I would like to be able to buy great artwork. Since I teach various art history classes, the list of paintings and sculptures that I would like to posses is extremely long. At the top of my list would be Turner's The Fighting Temeraire, Constable's Salisbury Cathedral, and Monet's Water Lilies. But alas, I have resigned myself to reproductions.

Then over a year ago, my wife and I moved into a subdivision that features lakeside lots. Well, the lake isn't large as lakes go. Actually, it is more like a very large pond. The development features condominiums, moderate priced housing, and what they call executive homes. We live on the other side of the lake from the executive homes in one of the moderate price homesteads. We spent most of the first year decorating the inside of our new home.

With the arrival of the following summer, we worked to beautify our yard-especially our backyard that goes down to the lake. As I worked under the blazing sun, we would pause to rest and would notice that the people living in the huge house across the lake from us were also fixing up their backyard. As we slaved away, they did also. Have you ever noticed that sometimes those with all the money lack good taste? It is that way with our neighbors across from us. The house surely set them back close to a million dollars. As we toiled bringing beauty and good taste to our humble backyard, they too strived to add beauty to theirs. However, while they possess lots of money, they lack taste. For example, along their property line a couple yards from the water's edge, they have added more than a dozen white plastic swans. Right. It looks like a single file march of polyvinylchloride swans across their back yard. I couldn't believe it. We were nicely landscaping our lot with scrubs, trees, flowers, and statues of Buddha, an Easter Island Moai, and a statue of St. Francis, and they were adorning theirs with plastic swans. We have provided them with a lovely view of culture and good taste.
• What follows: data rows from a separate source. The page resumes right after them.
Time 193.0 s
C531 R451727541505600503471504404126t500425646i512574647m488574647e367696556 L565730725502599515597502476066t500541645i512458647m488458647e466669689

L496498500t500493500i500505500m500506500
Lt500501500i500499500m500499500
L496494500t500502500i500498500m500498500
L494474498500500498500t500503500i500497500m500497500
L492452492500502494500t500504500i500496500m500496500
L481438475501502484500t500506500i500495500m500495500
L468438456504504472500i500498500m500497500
In return, they provided us a row of plastic swans.

With time, we both finished our backyards and settled back to enjoy our work. However, late one night after working on my computer, I slowly crawled into bed. I was beat and exhausted. As I settled my head into the pillow, I glanced out the window and noticed the house across the lake. You wouldn't believe what I saw. Those plastic swans all lined up for an aquatic march were electrified. They had lights inside their plastic guts. However, much to my delight, all that I could see were lights along the lake. The lights from the swans not only lit up the property-line but also cast yellow reflections rippling across the lake. It was truly beautiful-almost awe inspiring. As I lay there, it reminded my of Van Gogh's Starry Night Over the Rhone. I couldn't believe the beauty of that moment-it was as if Van Gogh had just placed that painting outside my window for me to enjoy. I went to sleep pleased with my new artistic acquisition. It isn't often that you can turn plastic swans into a Van Gogh.

A couple weeks after acquiring my own Starry Night Over the Rhone, I had to acquire a new electric toothbrush. Returning home with my new dental assistant, I plugged it in to charge the battery. This particular brand has a little light that flashes indicating that it is charging. The directions said that it would take 12-15 hours to charge it fully. So, I brushed my teeth with the partial charge and went to bed. I glanced over at my Starry Night Over the Rhone and thanked my unwitting neighbors for their gift to me of great art.

As I settled in for a night of rest and renewal, I noticed a strange light in the bedroom. I turned toward the bathroom and realized that my electric toothbrush was blinking its signal indicating it was charging. However, it reminded me of distant lighthouse at night warning sailors not to come too close to shore. I smiled to myself and thought, it doesn't get better than this. I have Starry Night Over the Rhone and my own lighthouse. Life is good.

Now, if only I could get someone on the lake to get a great sailing ship like Turner's The Fighting Temeraire, I would finally arrive.